Facts About Fascial Distortion Model
With each day comes new discoveries that take the human race to a whole new level. Although not a very recent one, the fascial distortion model was Dr. Typaldos’ invention that has brought a lot of significance to the medical field. Fascial distortion model or FDM is anatomically based perspective that helps in the treatment of orthopedic injuries as well as other medical conditions that have been resistant to treatment in the past years. The American physician Dr. Stephen Typaldos came up with this new type of injury treatment way back in 1991. This new medical approach has helped thousands of patients across America, Europe and even Asia.
Fascial distortion model has a lot of clinical significance. When it is applied manually as it is designed to work, it can lead to rapid as well as complete recovery of various injured body parts that were previously not treated adequately. Some of these musculoskeletal injuries include ankle sprains, pulled muscles, knee strains, frozen shoulders and others. This new method of injury treatment is not just a collection of applied techniques but a comprehensive perspective of understanding injuries and handling them appropriately. The FDM is a method that will propel the medical practice to greater heights in managing injuries that exist presently or that have nagged patients in the past.

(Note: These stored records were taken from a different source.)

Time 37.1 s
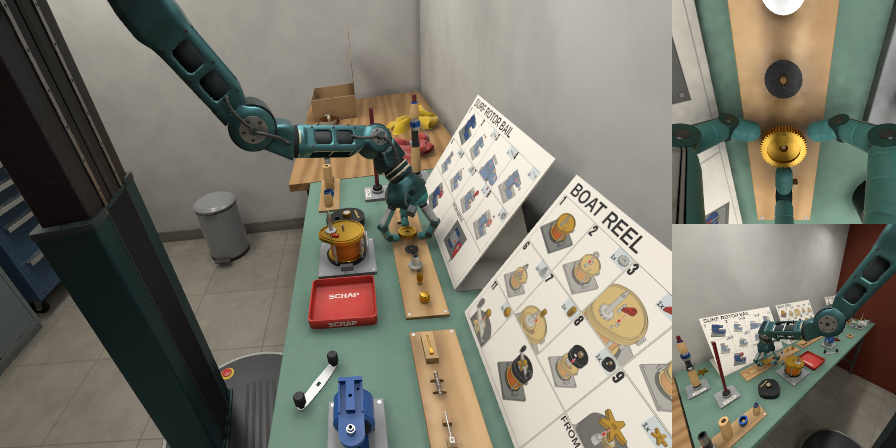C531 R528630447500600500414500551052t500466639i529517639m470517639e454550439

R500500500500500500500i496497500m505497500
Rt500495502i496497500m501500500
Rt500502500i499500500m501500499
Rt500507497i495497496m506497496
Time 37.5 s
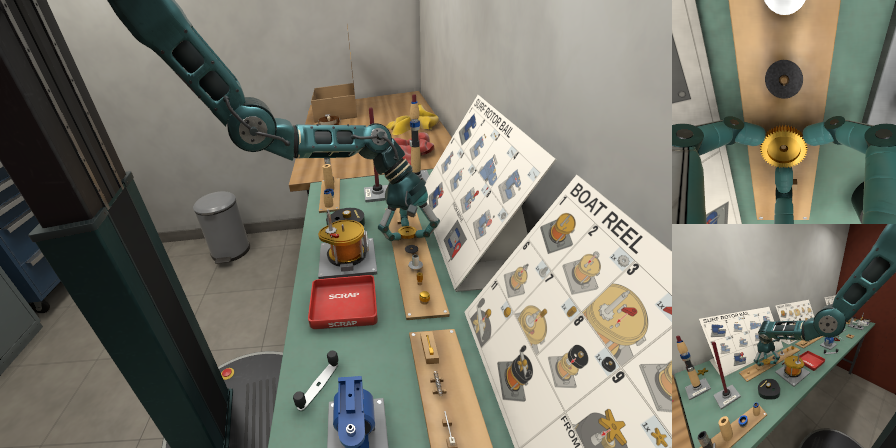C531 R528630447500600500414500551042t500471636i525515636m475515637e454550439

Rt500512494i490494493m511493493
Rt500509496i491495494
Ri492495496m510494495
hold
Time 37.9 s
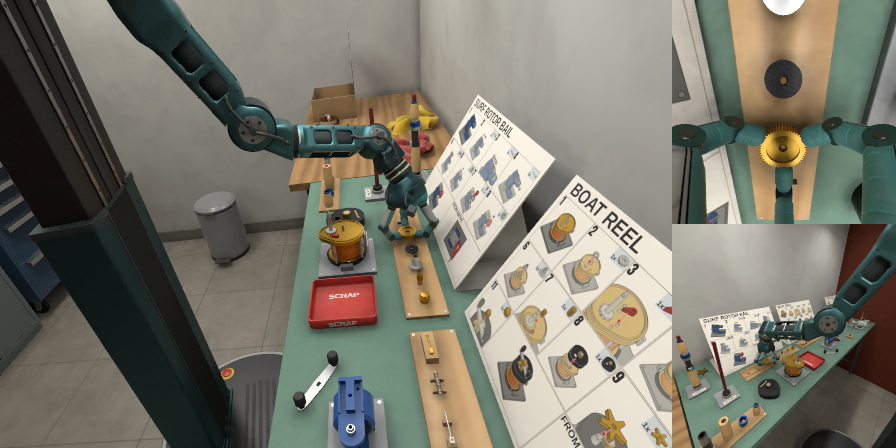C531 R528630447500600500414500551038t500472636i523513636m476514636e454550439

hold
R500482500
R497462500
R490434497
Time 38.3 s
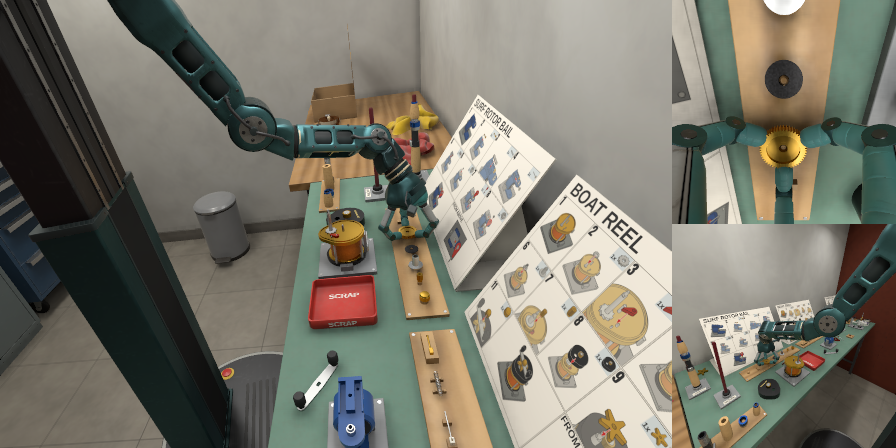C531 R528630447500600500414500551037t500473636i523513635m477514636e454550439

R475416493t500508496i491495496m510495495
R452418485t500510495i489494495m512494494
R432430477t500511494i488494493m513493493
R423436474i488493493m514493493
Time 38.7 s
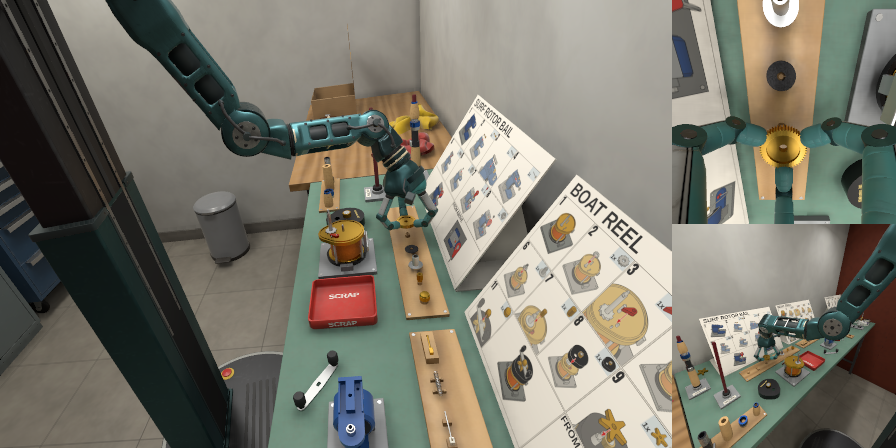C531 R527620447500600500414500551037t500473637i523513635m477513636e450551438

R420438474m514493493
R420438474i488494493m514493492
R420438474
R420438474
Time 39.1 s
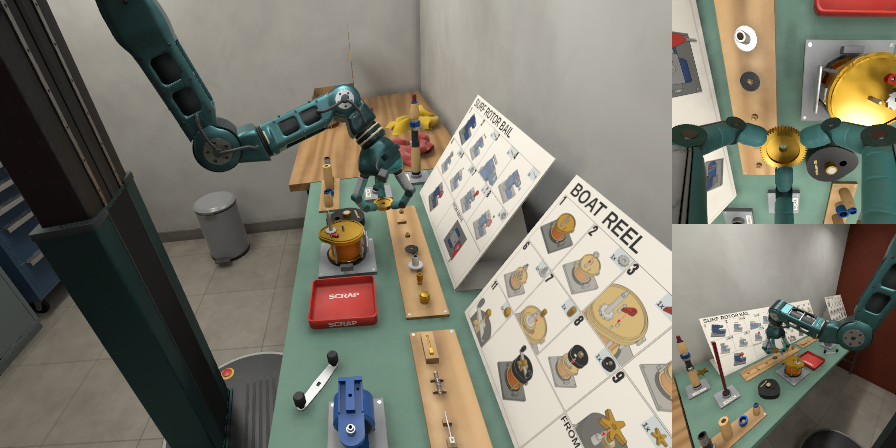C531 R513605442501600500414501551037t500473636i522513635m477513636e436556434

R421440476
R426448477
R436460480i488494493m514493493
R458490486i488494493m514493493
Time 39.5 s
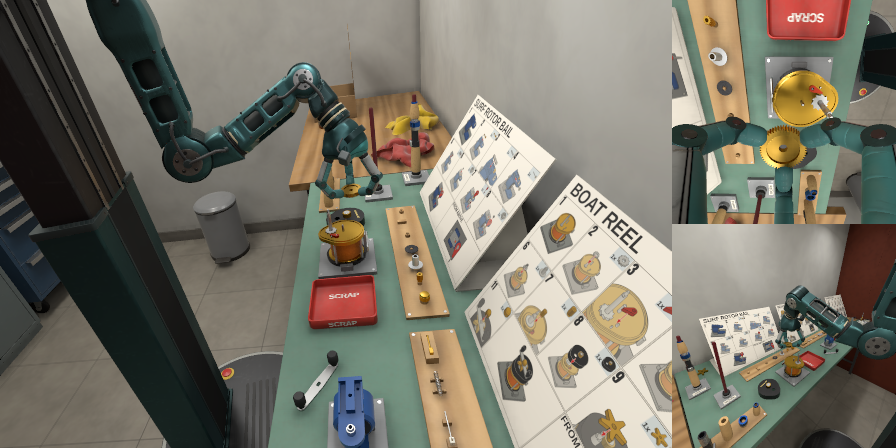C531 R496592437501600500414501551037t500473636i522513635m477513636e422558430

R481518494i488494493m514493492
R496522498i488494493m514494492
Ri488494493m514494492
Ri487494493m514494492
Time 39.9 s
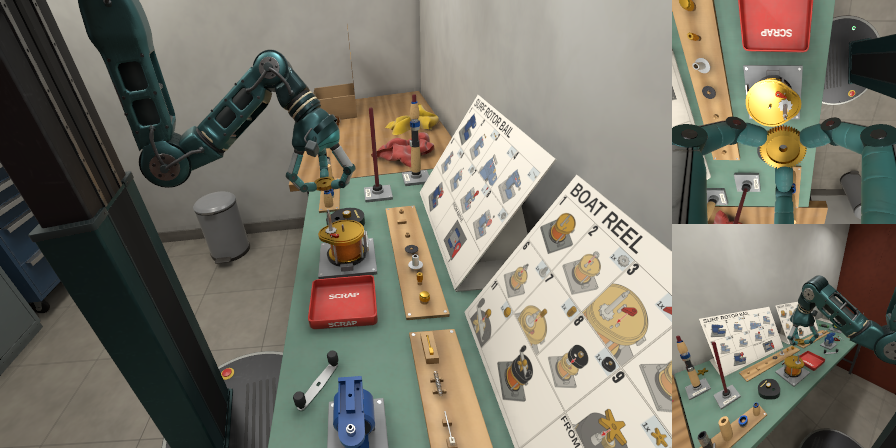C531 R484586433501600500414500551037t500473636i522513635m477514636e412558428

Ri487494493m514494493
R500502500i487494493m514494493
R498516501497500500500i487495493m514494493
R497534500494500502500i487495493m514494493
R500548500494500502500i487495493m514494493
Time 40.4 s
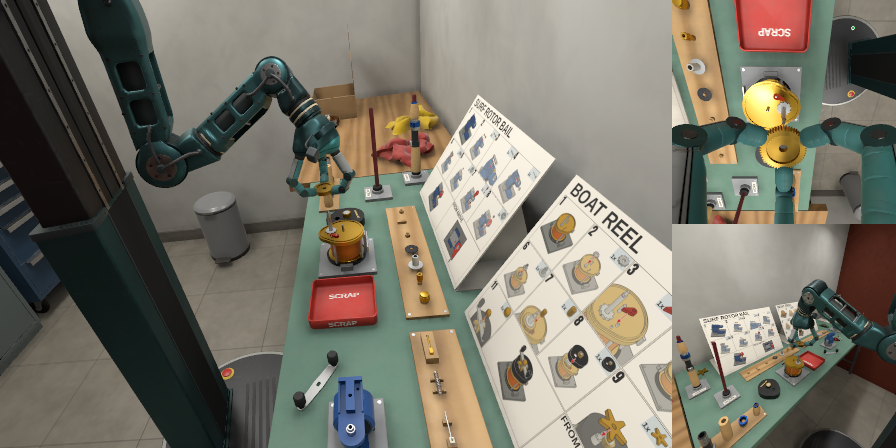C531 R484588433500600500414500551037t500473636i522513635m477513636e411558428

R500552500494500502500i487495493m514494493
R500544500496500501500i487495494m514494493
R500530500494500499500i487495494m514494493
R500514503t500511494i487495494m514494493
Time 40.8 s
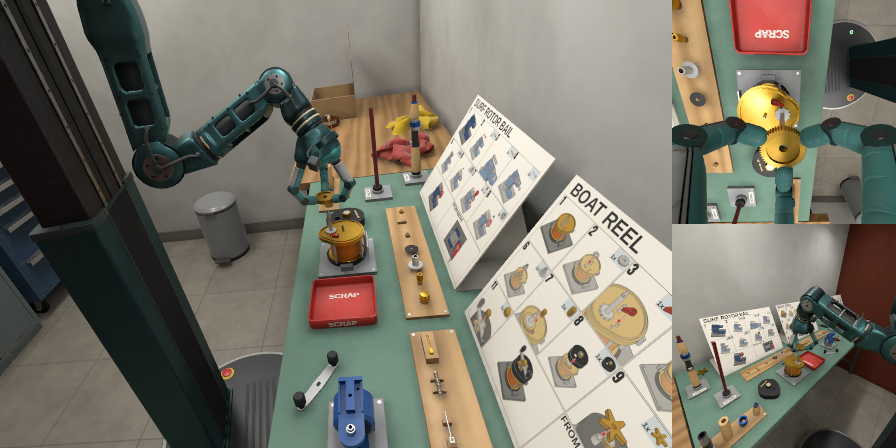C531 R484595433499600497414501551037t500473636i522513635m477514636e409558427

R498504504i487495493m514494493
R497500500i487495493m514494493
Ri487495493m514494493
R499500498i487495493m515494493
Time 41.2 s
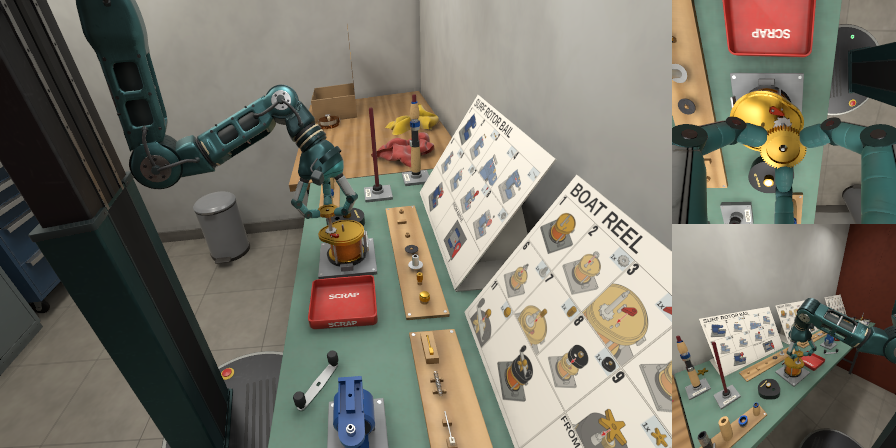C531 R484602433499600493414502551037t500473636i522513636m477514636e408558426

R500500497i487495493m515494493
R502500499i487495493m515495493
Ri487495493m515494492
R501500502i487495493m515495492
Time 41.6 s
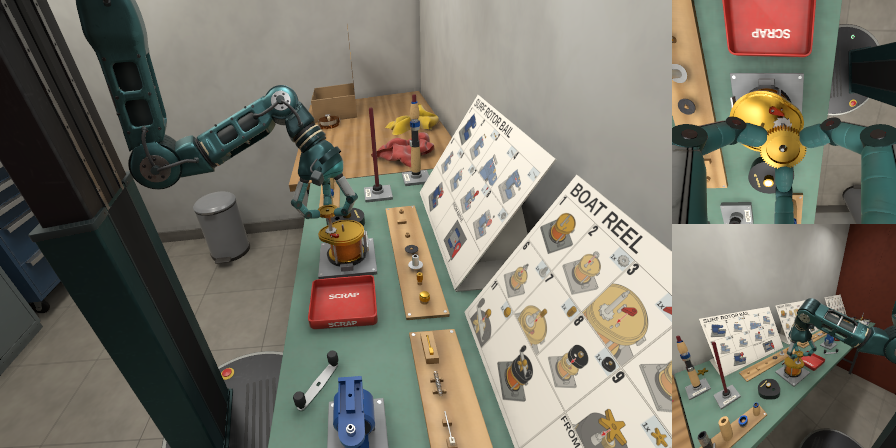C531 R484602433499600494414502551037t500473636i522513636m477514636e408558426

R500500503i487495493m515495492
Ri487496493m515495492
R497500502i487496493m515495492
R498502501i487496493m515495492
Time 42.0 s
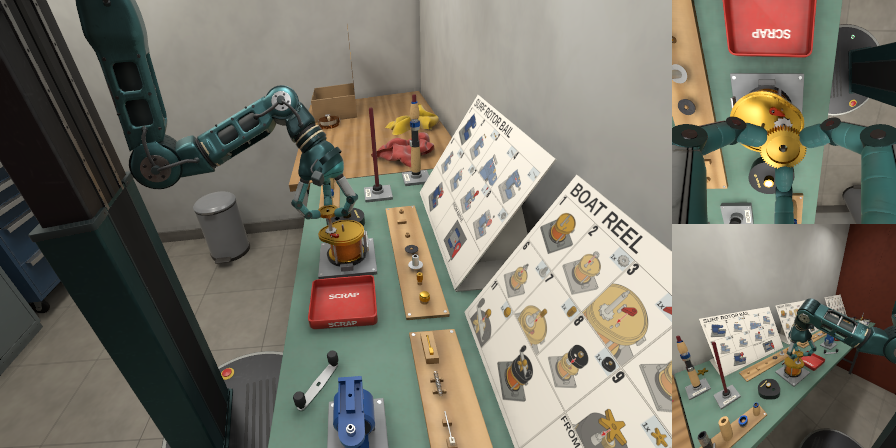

Fascial distortion model comprises six basic pathological components referred to as principal fascial distortion types. Usually, fascial distortions take place in the fascial tissues which are the connective body tissues that make up fascial bands, tendons, adhesions, ligaments, retinacula, myofascia as well as other tissues which surround nerves, organs, bones and body organs. However, they are often diagnosed as strains, pulled muscles, muscle tears, bursitis, arthritis, fibromyalgia, tendonitis, sprains, pulled muscles and many more. This leads to wrong or ineffective treatment as a result of wrong prescriptions. The six fascial types are:
Triggerband – This is a common fascial distortion that causes a pulling or burning pain on fascial structures of linear structures.
Herniated Triggerpoints – This type of distortion is very rare and involves the abnormal protrusion through fascial plane.
Continuum Distortion – These kinds of distortions hurt a single spot and most patients point at just one place.
Folding Distortion – They commonly occur around joints.
Cylinder Distortion – They cause pain in areas that are not folded.
Tectonic Fixation – This leads to a feeling like the joints getting fixed and not wanting to loosen up. When all these types of pain present themselves, an individual should seek treatment through the fascial distortion model.
People often ask: how does the fascial distortion model work? A sprained ankle is relatively distinct from a pulled muscle on the ankle. However, the FDM treats both these injuries as almost similar in that the clinical result is the same. All the same, every type of fascial distortion is treated differently with its own clinical presentation to come up with a successful treatment that is applied to a specific directional course that is designed to deal with the type of injury. This, therefore, implies that any doctor using the Fascial distortion model process must first of all identify the type of distortion if it is lumbar strain, dislocation, fibromyalgia or ankle fracture.